В институт Алямов заходить не стал, попрощался со всеми очень вежливо, и той же, что и вчера, дорогой отправился домой. Настроение было паршивое. В мрачных своих мыслях он чуть не проскочил гастроном, но, слава богу, вспомнил про колбасу, зашел и сразу, опытный боец, встал в очередь.
– Я отойду? – тут же спросила женщина, стоявшая впереди.
– Пожалуйста. А что там есть? – Алямов кивнул в сторону прилавка.
– Колбаса есть всякая; вареная есть… – Женщина начала прорываться к кассе.
– Ветчину днем не привезли, – обернувшись, пожаловался Алямову толстый дядька в шляпе. – Обещали – вечером привезут. Стою вот, жду.
– Понятно, – качнул головой Алямов, подумав, что где-то слышал сегодня похожую фразу… Где именно – он вспомнил уже на улице, когда шел к метро с добытой колбасой наперевес. Как он сказал, этот пацан?
«Да-да…» – Алямов вдруг отчетливо вспомнил утро, большеголового мальчика в «трениках», снизу, не отрываясь смотревшего в глаза, вспомнил свой ответ: «Раз обещали – значит, привезли».
«Ч-черт… – подумал Алямов, замедляя шаг по мягкому предновогоднему снегу, – а ведь не привезли. Надо же, как неудобно получилось…»
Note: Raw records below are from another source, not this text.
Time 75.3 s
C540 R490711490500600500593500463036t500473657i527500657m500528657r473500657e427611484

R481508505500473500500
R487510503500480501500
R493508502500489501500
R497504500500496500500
Какое-то незнакомое чувство овладело Димой. Сегодняшний день, пустой и странный, начал собираться в картинку, как мозаика.
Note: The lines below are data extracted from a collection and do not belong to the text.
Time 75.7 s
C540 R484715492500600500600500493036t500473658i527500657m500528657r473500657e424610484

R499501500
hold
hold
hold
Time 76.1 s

Он вспомнил детей, бегущих в стареньких костюмчиках по колено в снегу, без шапок, к автобусу, который привез из далекой сказочной Москвы людей и подарки, вспомнил смутный разговор о нехватке фондов изолотую печатку на холеной руке воспитателя, вспомнил девочку, подарившую ему бесценный свой спартаковский значок, – и поморщился от незнакомого чувства…
«Надо бы сказать Савельеву: есть же шефский сектор, пускай наведет там порядок. Скинемся, купим парнишке чего-нибудь…» – подумал Алямов, уже втайне понимая, что ничего этого не будет, потому что у каждого своя жизнь, и есть дела поважнее.
Алямов еще раз вспомнил об учительнице, о своей неудаче, и подумал, что так бездарно угробить день – это надо уметь…
На первой же остановке вышло пол-автобуса, и два волосатых школяра внесли с собой снегопад и дум-дум-дум, стучавшее в здоровенном динамике. Дима мотнул головой, окончательно вытряхивая лишние мысли. Пора было возвращаться в свою опрятную, отлаженную жизнь. Автобус летел по белому предпраздничному городу, дома ждала любимая, в целом, жена; сегодня что-то должно было решиться с путевкой на Домбай.
Дима поднял воротник и шагнул к дверям: на следующей он выходил.
1987
ШЕСТИДЕСЯТАЯ ГОДОВЩИНА
Театральная быль
Раньше в нашем городе вообще театра не было – так жили. А потом обнаружилось: один член Политбюро идет по нашему округу, а встретиться с избирателями – негде… Ну и отгрохали под это дело наш сарай на тыщу мест: мозаика, люстры, ковры – полный версаль, только звук до галерки не доходит. Хотя с нашим репертуаром, может, это и к лучшему.
Ну вот. А пятого с утра театр уже на ушах стоит, потому что из обкома сообщили: этот, из Политбюро, на родину едет, хочет встретить седьмой десяток Великой Октябрьской вместе с земляками. Репертуар, понятное дело, на хер пошел, режиссер красный бегает, корежит его, болезного: он у нас вообще со странностями… В театре, как всегда, бардак: того нет, этого нет, и все орут на помрежа.
А днем приезжают эти… мастера спорта в штатском, все, как из одного магазина, в серых пиджаках. Сразу началось: сюда не ходи, туда не ходи… С трех часов к театру не подъехать уже – везде «кирпичей» понаставлено, словно не концерт вечером, а склад боеприпасов нашли и будут взрывать. А посреди всего этого идет прогон – ну тот еще прогончик, на живую нитку, праздничный монтаж, полная порнография… «Пиджаки» по сцене гуляют, как у себя дома.
Через полчаса такого искусства с примой нашей, Люськой Павлевич, случилась истерика – удивительно еще, как она полчаса продержалась: отказываюсь, кричит, работать в таких условиях, ухожу из театра… «Пиджакам» это все, как слонам Моцарт: не надо, говорят, нервничать, гражданка, у вас своя работа, у нас своя, и давайте не будем. В общем, часам к пяти главный уже не кричит, не курит даже, сидит, в пространство смотрит, чистый сфинкс. Перегорел мужик.